The same is mostly true in a comparison of the Intel Core i7-14700K versus the Ryzen 7 9700X. Although the Ryzen 7 9700X's lead in Handbrake isn't quite as large, it's still an across the board win for AMD to the tune of 4% - 42%.
And, according to AMD, it's the same story for the Ryzen 9 9900X versus the Core i9-14900K. Of course, no one should draw any solid conclusions from vendor provided benchmarks, but considering the Ryzen 7000 series' performance versus Intel's 14th Gen parts, Ryzen 9000 should look pretty good. We'll know for sure soon enough. We expect to have a full review posted, with fresh benchmarks for all platforms, before month's end.
Ryzen 9000 Series Overclocking Enhancements
In addition to the new, more efficient and higher performing architecture, AMD also added some additional overclocking-related tools to the Ryzen 9000 series, which relate to both memory and the processor cores. There's a new AGESA coming with support for up to DDR5-8000 memory speeds and the platform will support memory overclocking on-the-fly. Optimized performance profiles will also allow users to eke some additional performance from their rigs, by tightening timings on memory when said memory is not clocked to its maximum frequency. For example, if you've got a DDR5-7000 EXPO-Ready memory kit, but are clocking it at DDR5-6000 to maintain a 1:1 memory controller to memory clock ratio, the optimized profile will tighten the timings to offer lower latency. We should also note that Ryzen 9000 series processors will have JEDEC support for DDR5-5600 memory speeds, and DDR5-6000 will remain the "sweet spot" to maintain that 1:1 memory controller and memory clock ratio.
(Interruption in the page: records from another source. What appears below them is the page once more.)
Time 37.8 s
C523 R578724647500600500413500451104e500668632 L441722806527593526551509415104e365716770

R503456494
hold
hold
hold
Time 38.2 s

A new Curve Shaper feature is also coming to Ryzen Master for Ryzen 9000 series processors. Curve Shaper builds upon Curve Optimizer by giving users the ability to selectively add or subtract from 15 different points on a matrix of frequency and temperature values. By doing so, users can further reduce voltages from bands that are stable or increase voltages when needed to minimize instability at higher frequencies. The "re-shaped" Curve Shaper curve will apply to all cores, and can be shifted by Curve Optimizer.
If all of this sounds good and you're itching to upgrade, you won't have to wait much longer. Ryzen 9000 series desktop processors will be available for purchase on July 31.
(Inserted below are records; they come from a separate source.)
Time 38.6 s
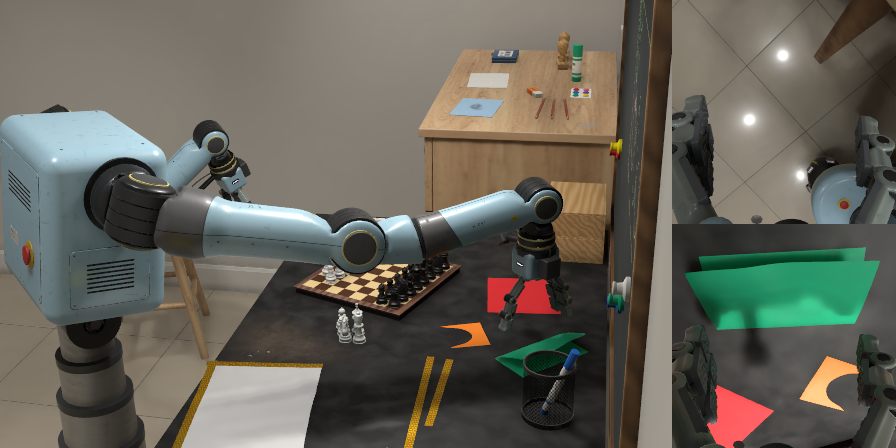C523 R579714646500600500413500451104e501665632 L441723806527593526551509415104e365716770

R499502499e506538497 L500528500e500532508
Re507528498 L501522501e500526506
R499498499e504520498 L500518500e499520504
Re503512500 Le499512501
Ryzen AI 300 Series Mobile Processors
Unlike Ryzen 9000 series desktop processors, which feature multiple chiplets on a single package, Ryzen AI 300 series mobile processors -- codenamed Strix Point -- feature a monolithic die. At this point in time, Strix Point is also the only place where Zen 5c cores are used, though next-gen, high-core-count EPYC processors with up to 384 cores will also leverage Zen 5c.
The Strix Point-based Ryzen AI 300 series not only features the new Zen 5 architecture, with up to 12 CPU cores / 24 threads, but next-gen RDNA 3.5 graphics with up to 16 Compute Units (CUs) and an XDNA 2 NPU with 32 compute tiles offering up to 50 TOPS of compute performance.
We'll offer more detail on RDNA 3.5 and XDNA 2 on the next page, but for now we will cover some expected performance versus competitive offerings from Intel and Qualcomm.
Across productivity, content creation and gaming workloads, AMD is claiming performance leadership across the board for its Ryzen AI 9 HX 370 processor, versus the Intel Core Ultra 9 185H and Qualcomm Snapdraon X Elite X1E-84-100. The biggest gains are shown in the gaming tests, where the Ryzen processor's Radeon 890M graphics can really stretch its legs. Multi-threaded workloads, like 3D rendering, also show strong performance for the Ryzen AI 9 HX 370 versus Intel and Qualcomm. Again though, please keep in mind these are vendor provided benchmarks -- we'll be running our own tests soon enough.